The top two benefits of forming a S-corporation over sole-proprietorship are as follows:

  1. Set aside your investment into a separate legal entity to limit your liability
  2. Saving employment taxes (it could be widely named as self-employment tax, social security, medicare, or payroll taxes etc)

In order to get the above benefits, you need to spend sone time and effort to achieve them.

(1) To maintain the S-corporation properly and avoid from piercing the corporation veil, you have to keep proper document such as minute, corporate kit, accounting records etc. You may want to get more tips from attorney.

(2) I am writing to talk about how you can save employment taxes.
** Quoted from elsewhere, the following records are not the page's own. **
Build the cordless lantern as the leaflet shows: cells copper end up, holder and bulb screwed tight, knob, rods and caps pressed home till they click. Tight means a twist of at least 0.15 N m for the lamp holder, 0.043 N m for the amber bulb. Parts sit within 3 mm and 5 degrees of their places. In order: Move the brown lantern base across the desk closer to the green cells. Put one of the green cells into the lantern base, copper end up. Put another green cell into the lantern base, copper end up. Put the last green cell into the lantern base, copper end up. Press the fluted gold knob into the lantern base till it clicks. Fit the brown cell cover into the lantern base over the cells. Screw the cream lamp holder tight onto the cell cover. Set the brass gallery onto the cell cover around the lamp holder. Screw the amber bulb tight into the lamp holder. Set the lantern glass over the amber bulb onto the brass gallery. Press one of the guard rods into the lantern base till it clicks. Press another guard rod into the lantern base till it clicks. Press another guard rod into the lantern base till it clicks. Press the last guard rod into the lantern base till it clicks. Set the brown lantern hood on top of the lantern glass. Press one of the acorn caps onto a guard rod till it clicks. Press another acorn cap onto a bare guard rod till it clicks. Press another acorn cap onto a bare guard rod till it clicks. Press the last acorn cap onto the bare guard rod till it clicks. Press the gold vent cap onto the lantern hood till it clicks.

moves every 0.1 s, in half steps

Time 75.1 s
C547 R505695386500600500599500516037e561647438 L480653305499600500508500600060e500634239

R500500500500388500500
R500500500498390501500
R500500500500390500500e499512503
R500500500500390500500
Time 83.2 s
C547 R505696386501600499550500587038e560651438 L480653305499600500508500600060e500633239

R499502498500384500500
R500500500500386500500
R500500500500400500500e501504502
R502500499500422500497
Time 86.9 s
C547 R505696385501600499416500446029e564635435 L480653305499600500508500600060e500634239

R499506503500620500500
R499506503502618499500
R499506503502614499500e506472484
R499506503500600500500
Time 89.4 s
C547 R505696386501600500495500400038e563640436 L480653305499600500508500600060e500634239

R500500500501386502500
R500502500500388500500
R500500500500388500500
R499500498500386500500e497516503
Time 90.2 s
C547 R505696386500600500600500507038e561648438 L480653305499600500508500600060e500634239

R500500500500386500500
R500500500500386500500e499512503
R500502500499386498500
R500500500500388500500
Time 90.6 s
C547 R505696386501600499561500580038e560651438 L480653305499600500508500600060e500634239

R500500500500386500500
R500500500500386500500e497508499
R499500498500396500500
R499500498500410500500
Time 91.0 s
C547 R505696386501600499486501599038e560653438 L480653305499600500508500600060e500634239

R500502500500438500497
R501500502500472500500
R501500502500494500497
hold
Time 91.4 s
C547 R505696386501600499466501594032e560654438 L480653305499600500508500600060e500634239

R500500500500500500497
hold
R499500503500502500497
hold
Assume you make $100,000 before paying yourself as a sole proprietor or LLC, the whole $100,000 is subject to two types of taxes: (1) Income tax, (2) Employment taxes. Since you are serving dual roles as employer and employee, the rate of employment tax is double to about 12% after certain deduction.

If your tax bracket is about 30%, you will end up paying about 42% by adding the employment tax. The tax is about $42,000 in our example above.

However, if you run the business as S-corporation, the good news is the business income is NOT subject to employment taxes!

For example, if you have business income of $100,000 before paying yourself, assume you pay yourself through W-2 of $60,000, you are then leaving $40,000 as business income.

The w-2 income is subject to both income tax and employment tax, no difference when comparing to sole proprietorship.

The good news is the business income of $40,000 is not subject to employment tax so the tax saving could be about $4,800 every year!

You are smart so that you may ask why bother to pay $60,000 to yourself through W-2, isn’t it creating more tax saving if you allocate $100,000 to business income and the employment tax saving would have been $12,000. This is too good to be true. IRS disallows such arrangement.

The rule is any form of distribution to a S-Corp owner must be treated as payroll to the extent of a reasonable wage.

You may wonder what reasonable wage mean. Is $1 enough? Probably not.

The reasonable of wage depends on a few factors:

Do you make your income from your work (including managing work) ? Or from other employees ? Or from capital / equipment?

If you make your income mostly from your work/ services, you should conduct research to get the fair market value of the salary for such work. The rule of thumb is to pay yourself at market rate, sometimes it could be justified to pay a little less than market rate if you determine your operation is less profitable than other businesses in your local area.

Based on my experience, it is easy to trigger audit if you do not pay yourself through payroll from your s-Corp because the form 1120S requires you to disclose the salary to officer separately, on top of regular salaries to other employees. It is very easy to be on IRS’ spotlight when you are distributing money without paying yourself a reasonable compensation.